Pattern matching on Maybe is the conventional Haskell idiom for “value or absence” — substantially clearer than C-family null checks.
case on a derived value
process :: User -> Action
process user = case userStatus user of
Active -> normalProcess user
Banned -> rejectProcess user
Pending -> queueProcess user
The case discriminates on the result of userStatus, not on the function’s argument directly.
Folding Maybe and Either
The standard library provides several “fold-like” functions on Maybe and Either:
maybe :: b -> (a -> b) -> Maybe a -> b
maybe d _ Nothing = d
maybe _ f (Just x) = f x
either :: (a -> c) -> (b -> c) -> Either a b -> c
either f _ (Left x) = f x
either _ g (Right x) = g x
fromMaybe :: a -> Maybe a -> a
fromMaybe d Nothing = d
fromMaybe _ (Just x) = x
The functions admit handling Maybe/Either without an explicit case:
maybe "stranger" (\n -> "Hello, " ++ n) name
fromMaybe 0 maybeCount
either (const 0) id maybeError
The pattern is the conventional Haskell idiom for the cases where the explicit case would be unnecessarily verbose.

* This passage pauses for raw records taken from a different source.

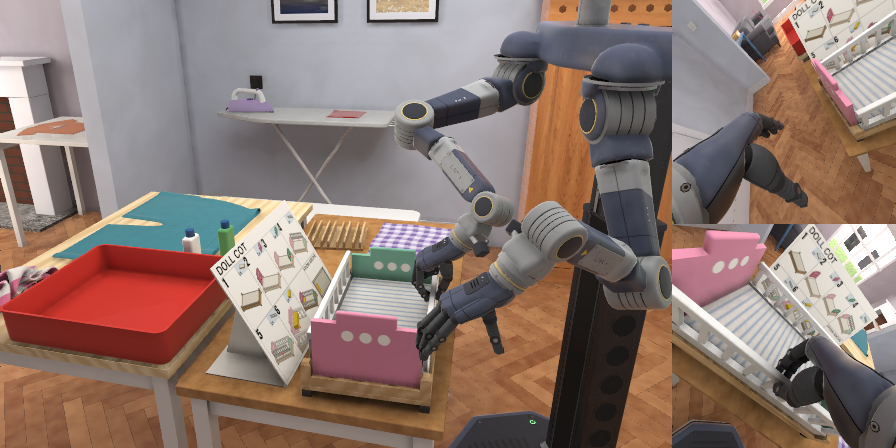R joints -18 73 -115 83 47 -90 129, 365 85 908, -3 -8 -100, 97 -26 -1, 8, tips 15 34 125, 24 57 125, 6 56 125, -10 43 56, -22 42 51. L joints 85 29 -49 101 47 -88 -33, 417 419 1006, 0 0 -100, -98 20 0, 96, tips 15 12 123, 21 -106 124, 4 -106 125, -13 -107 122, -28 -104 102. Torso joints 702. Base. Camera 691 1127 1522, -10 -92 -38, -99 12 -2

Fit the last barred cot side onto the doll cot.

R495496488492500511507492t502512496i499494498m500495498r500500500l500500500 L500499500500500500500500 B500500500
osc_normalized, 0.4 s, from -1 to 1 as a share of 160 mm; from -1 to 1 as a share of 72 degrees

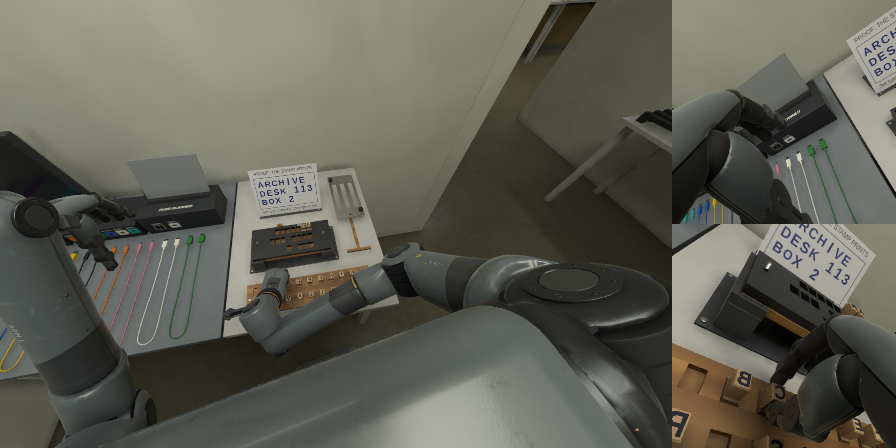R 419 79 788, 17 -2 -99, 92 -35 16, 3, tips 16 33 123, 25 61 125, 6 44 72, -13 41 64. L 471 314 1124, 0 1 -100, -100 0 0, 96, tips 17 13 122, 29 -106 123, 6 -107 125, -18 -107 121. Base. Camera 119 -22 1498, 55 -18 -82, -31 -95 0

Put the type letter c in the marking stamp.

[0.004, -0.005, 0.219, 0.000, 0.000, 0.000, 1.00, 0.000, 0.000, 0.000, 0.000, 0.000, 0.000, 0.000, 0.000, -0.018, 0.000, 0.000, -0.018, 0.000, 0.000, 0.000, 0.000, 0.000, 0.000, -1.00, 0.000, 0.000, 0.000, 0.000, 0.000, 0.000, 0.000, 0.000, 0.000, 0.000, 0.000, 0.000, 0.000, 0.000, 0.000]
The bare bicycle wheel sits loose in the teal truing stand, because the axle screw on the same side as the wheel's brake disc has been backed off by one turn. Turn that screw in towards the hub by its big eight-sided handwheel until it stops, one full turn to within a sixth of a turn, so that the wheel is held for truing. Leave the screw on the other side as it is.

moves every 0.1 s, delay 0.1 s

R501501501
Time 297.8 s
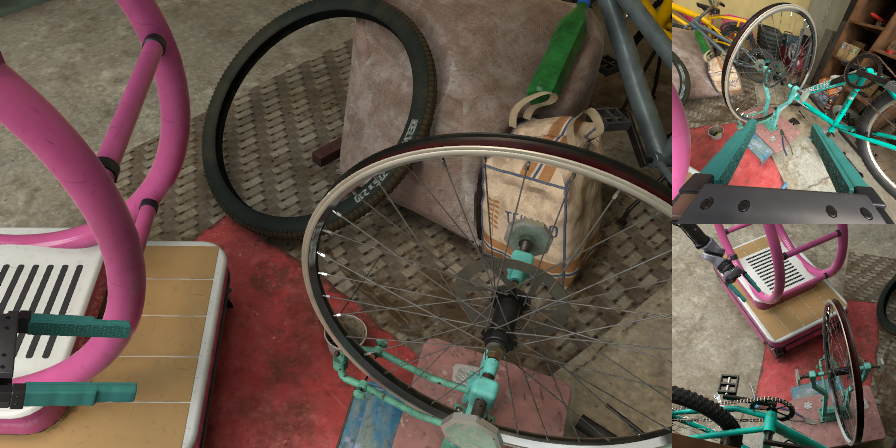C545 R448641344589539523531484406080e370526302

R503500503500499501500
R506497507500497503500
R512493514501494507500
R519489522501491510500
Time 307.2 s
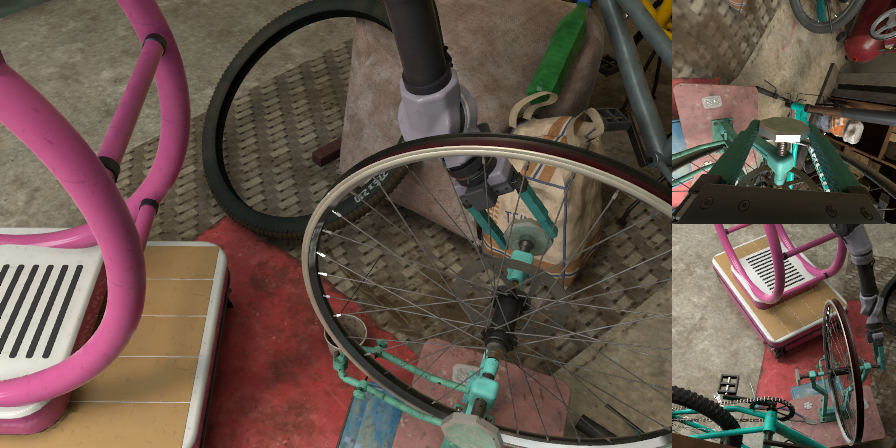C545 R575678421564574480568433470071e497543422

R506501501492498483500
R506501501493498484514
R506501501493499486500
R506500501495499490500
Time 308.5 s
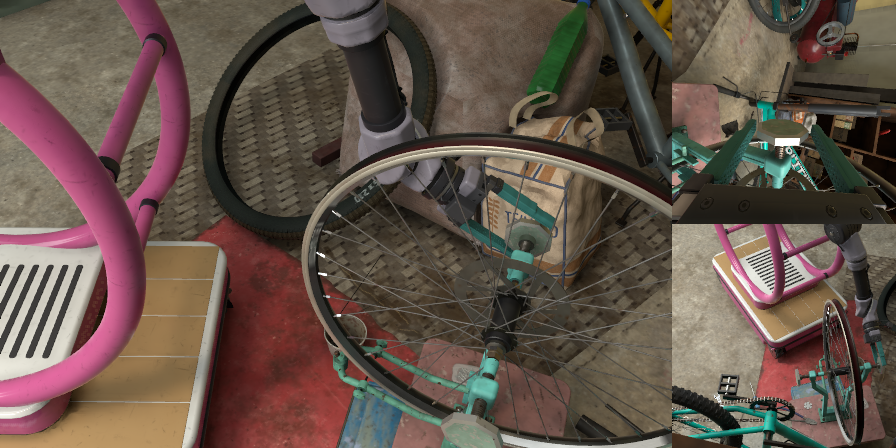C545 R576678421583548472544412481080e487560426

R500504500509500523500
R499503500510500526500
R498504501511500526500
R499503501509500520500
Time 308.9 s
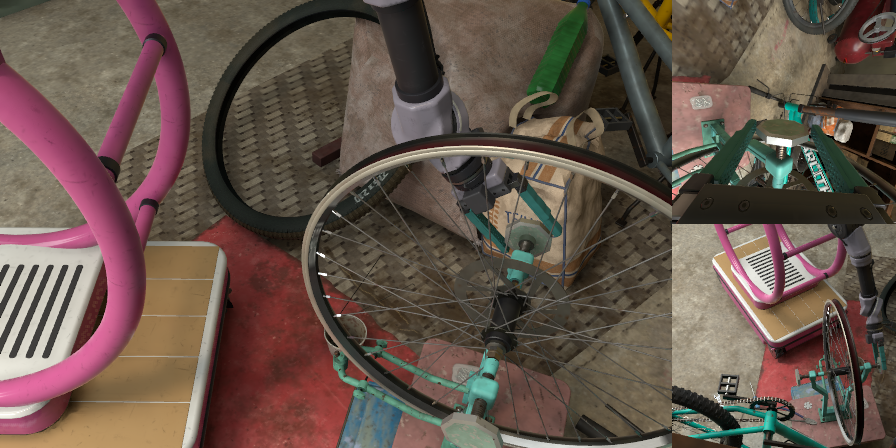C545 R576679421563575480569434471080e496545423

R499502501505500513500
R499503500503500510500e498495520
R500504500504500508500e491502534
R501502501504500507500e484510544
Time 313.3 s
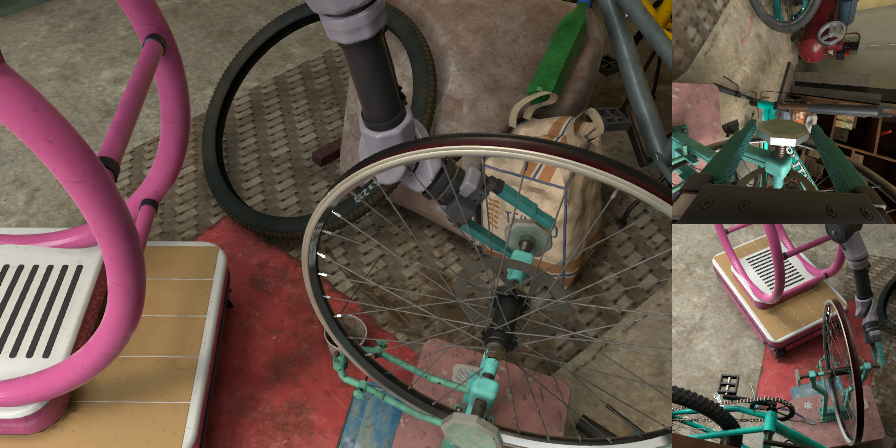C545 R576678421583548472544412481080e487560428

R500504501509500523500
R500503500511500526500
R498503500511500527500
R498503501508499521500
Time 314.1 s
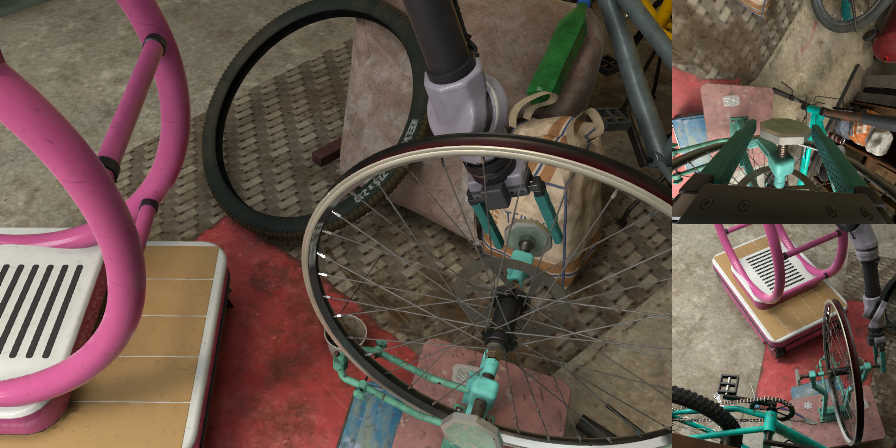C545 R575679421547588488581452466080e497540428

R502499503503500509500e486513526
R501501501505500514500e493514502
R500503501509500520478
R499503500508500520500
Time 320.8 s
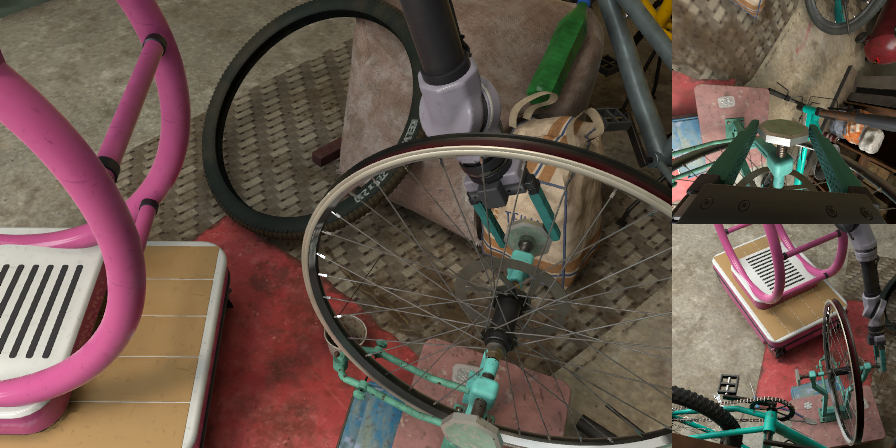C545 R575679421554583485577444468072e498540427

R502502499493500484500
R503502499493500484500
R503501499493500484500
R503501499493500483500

A note on the absence of statements
Haskell does not have if as a statement (the if x then y without an else form does not exist). Every if is an expression that yields a value, so both branches are required. The implication: discriminations that don’t naturally fit into the expression form (e.g., “do this if the condition is true; otherwise do nothing”) are typically expressed as monadic when:
import Control.Monad (when, unless)
when :: Monad m => Bool -> m () -> m ()
when True action = action
when False _ = return ()
unless :: Monad m => Bool -> m () -> m ()
unless = when . not
In an IO context:
main = do
n <- readInt
when (n > 0) $ do
putStrLn "positive"
unless (n == 0) $ do
putStrLn "non-zero"
The when and unless functions are the conventional Haskell idiom for conditional effects.
For pure code, the case and if expressions are the principal conditional mechanism; for effectful code, when and unless admit the conditional-effect pattern. The choice is determined by whether the conditional should yield a value.